10003 lot 696 fuddling cup

Update: The white delftware 17th-century fuddling cup sold for $2,375.


What you see: A white delftware fuddling cup made in London and dating to the mid-17th century. Sotheby’s estimates it at $4,000 to $6,000.


The expert: Richard Hird, specialist in the ceramics department at Sotheby’s.


This piece is known as a “fuddling cup.” What does “fuddling” mean here? It means to confuse or intoxicate the person who was handling the object.


Does the finished form tell us anything about how the cup was made? I don’t think anyone knows for certain, but the vessel was probably made in a two-part mold, and the entwined clay handles were probably twisted by hand and applied to the vessel. It’s quite a simple thing to make.


Where was it used? It could have been in a private home, but it was very much a tavern object. It was a drinking game. It was certainly meant to be in a tavern setting.


How did the drinking game work? There’s some speculation here, but each container would be filled with a different kind of alcoholic drink, and it would be shaken until they were blended. The object was to try to identify each spirit in each vessel.


How do the spirits mix? When you look at it, you can’t quite see it, but within the three chambers there’s a hole that connects all three together. It looks like three separate cups, but they are connected by the hole into one big cup. You have to really look in there to see the piercing. The bulbous shapes in the lower part is where they touch, where the hole has been made.


The cup is pretty small, measuring three and a half inches tall. But do we know how much liquid it could hold? I don’t know, and I don’t know if there were specific measurements like that. Fuddling cups all tend to be small-size. They don’t get any bigger than that.


How do we know that the fuddling cup is probably from the mid-17th century? So far, there are nine recorded with inscribed dates. The earliest is 1633, and the latest is 1649. They probably contain [were probably made in] the second half of the 17th century, but we don’t have dates.


Were fuddling cups popular then? It’s hard to judge. It’s a rare object, but they do appear at auction almost annually. Quite a few survive, but a lot were probably lost as well. It was quite a popular drinking game.


The cup is white, with no decoration. Is that typical? I guess it is typical, in a way. You do find them decorated in blue, in chinoiserie style. Having it painted would be more expensive, and it was for a tavern. White was the cheapest option, in that sense.


What condition is it in? I see some chips in the glaze here and there. The chips are actually a good sign. If there were no chips, you start to question the age of the object. It’s over 200 years old. It has to have signs of age. If it’s perfect, it would raise questions. And it does have some restoration around the rim of one of the vessels.


This was a novelty object. Does its having been restored matter less to a collector? I wouldn’t say so. Early 17th century objects are rare and becoming rarer on the market.

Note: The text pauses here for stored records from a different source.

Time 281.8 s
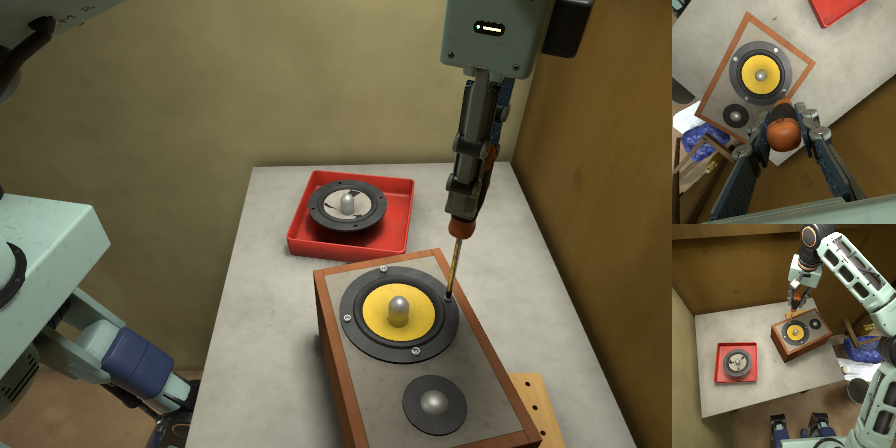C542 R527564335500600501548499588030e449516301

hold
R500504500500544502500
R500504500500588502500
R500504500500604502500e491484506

People are starting to turn a blind eye to issues because they don’t come around that often.


Does it show any signs of wear on its interior? No, but it’s quite unusual to see that. On something this small, the vessel spout is probably two centimeters in diameter. You can’t put much in there.


Is the fuddling cup connected at all to puzzle jugs? I think so. I don’t know if you’d find a puzzle jug that early in the 17th century, but it’s the similar idea of a tavern game and confusing the user.


Do collectors see fuddling cups as art objects, or do they try to use them at least once? I think they do see them as art objects, but I’d be tempted to try to use it to see how it would work.


What is it like to hold this cup in your hands? It’s a very light object. It almost fits in the palm of one hand.


How to bid: The fuddling cup is lot 696 in The Collection of Anne H. & Frederick Vogel III sale, taking place January 19, 2019 at Sotheby’s New York.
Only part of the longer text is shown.